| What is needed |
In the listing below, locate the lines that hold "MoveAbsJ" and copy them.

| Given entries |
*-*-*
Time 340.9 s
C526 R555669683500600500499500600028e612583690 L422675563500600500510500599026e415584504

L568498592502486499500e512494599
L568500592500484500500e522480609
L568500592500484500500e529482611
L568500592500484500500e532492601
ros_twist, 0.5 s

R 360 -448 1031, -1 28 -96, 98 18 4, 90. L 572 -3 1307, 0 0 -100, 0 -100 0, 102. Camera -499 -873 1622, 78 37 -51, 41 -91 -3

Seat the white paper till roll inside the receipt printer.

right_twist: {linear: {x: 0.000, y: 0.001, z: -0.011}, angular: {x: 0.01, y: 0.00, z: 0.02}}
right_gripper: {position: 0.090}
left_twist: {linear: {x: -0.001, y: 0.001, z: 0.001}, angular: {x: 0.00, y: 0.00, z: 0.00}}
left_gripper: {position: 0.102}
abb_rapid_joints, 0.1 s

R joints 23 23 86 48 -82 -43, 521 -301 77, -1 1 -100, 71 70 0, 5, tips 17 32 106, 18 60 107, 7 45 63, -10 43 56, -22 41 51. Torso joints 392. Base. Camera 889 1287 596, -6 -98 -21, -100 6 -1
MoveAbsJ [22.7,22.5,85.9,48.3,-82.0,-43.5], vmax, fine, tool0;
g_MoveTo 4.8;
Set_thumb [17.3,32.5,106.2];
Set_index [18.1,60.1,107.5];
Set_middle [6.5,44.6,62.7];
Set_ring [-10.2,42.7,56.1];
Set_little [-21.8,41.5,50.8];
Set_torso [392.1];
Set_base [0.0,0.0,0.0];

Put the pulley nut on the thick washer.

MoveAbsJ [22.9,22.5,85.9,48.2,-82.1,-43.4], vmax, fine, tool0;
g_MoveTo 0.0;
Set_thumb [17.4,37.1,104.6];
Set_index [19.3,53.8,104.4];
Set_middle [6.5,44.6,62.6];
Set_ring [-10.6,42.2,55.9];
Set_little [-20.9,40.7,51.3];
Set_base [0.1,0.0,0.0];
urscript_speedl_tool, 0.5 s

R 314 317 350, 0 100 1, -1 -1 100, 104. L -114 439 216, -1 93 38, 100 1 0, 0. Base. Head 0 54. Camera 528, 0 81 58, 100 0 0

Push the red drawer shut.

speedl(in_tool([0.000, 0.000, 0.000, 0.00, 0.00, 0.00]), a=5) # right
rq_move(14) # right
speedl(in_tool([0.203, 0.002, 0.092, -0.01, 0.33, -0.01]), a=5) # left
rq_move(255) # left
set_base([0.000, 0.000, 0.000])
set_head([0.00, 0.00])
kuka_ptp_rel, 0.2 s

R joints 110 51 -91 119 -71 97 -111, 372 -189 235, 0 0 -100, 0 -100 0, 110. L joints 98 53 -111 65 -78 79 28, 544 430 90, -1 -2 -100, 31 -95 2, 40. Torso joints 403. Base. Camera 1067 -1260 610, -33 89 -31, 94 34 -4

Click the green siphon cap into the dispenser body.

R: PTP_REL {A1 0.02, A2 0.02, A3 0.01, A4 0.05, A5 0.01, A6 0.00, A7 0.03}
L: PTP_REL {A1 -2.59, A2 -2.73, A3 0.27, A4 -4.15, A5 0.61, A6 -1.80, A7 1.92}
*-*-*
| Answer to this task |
MoveAbsJ [22.7,22.5,85.9,48.3,-82.0,-43.5], vmax, fine, tool0;
MoveAbsJ [22.9,22.5,85.9,48.2,-82.1,-43.4], vmax, fine, tool0;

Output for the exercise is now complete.